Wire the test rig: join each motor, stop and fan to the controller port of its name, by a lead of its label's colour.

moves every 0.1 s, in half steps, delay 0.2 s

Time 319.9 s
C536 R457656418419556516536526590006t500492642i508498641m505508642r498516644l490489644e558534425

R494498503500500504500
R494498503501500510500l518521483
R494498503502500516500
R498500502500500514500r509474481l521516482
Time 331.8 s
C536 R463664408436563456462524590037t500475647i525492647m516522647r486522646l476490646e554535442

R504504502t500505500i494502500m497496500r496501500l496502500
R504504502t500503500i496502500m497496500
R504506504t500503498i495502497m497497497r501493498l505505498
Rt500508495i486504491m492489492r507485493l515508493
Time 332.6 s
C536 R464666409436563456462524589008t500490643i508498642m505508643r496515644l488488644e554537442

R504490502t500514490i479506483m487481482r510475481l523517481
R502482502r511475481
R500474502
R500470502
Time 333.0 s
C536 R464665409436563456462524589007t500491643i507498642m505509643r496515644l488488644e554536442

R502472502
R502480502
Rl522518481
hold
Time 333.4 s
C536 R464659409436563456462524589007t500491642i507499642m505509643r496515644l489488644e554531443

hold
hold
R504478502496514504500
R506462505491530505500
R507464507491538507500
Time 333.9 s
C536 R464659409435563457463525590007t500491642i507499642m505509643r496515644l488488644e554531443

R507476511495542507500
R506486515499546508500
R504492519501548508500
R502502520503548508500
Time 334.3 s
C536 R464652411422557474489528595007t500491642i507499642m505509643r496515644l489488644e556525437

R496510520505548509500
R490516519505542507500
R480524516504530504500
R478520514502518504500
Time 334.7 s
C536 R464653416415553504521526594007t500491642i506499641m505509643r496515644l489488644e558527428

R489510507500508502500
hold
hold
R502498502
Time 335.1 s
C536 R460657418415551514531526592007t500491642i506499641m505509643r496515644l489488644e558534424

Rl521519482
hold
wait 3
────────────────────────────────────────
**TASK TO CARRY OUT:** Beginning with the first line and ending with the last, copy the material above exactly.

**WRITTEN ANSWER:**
Wire the test rig: join each motor, stop and fan to the controller port of its name, by a lead of its label's colour.

moves every 0.1 s, in half steps, delay 0.2 s

Time 319.9 s
C536 R457656418419556516536526590006t500492642i508498641m505508642r498516644l490489644e558534425

R494498503500500504500
R494498503501500510500l518521483
R494498503502500516500
R498500502500500514500r509474481l521516482
Time 331.8 s
C536 R463664408436563456462524590037t500475647i525492647m516522647r486522646l476490646e554535442

R504504502t500505500i494502500m497496500r496501500l496502500
R504504502t500503500i496502500m497496500
R504506504t500503498i495502497m497497497r501493498l505505498
Rt500508495i486504491m492489492r507485493l515508493
Time 332.6 s
C536 R464666409436563456462524589008t500490643i508498642m505508643r496515644l488488644e554537442

R504490502t500514490i479506483m487481482r510475481l523517481
R502482502r511475481
R500474502
R500470502
Time 333.0 s
C536 R464665409436563456462524589007t500491643i507498642m505509643r496515644l488488644e554536442

R502472502
R502480502
Rl522518481
hold
Time 333.4 s
C536 R464659409436563456462524589007t500491642i507499642m505509643r496515644l489488644e554531443

hold
hold
R504478502496514504500
R506462505491530505500
R507464507491538507500
Time 333.9 s
C536 R464659409435563457463525590007t500491642i507499642m505509643r496515644l488488644e554531443

R507476511495542507500
R506486515499546508500
R504492519501548508500
R502502520503548508500
Time 334.3 s
C536 R464652411422557474489528595007t500491642i507499642m505509643r496515644l489488644e556525437

R496510520505548509500
R490516519505542507500
R480524516504530504500
R478520514502518504500
Time 334.7 s
C536 R464653416415553504521526594007t500491642i506499641m505509643r496515644l489488644e558527428

R489510507500508502500
hold
hold
R502498502
Time 335.1 s
C536 R460657418415551514531526592007t500491642i506499641m505509643r496515644l489488644e558534424

Rl521519482
hold
wait 3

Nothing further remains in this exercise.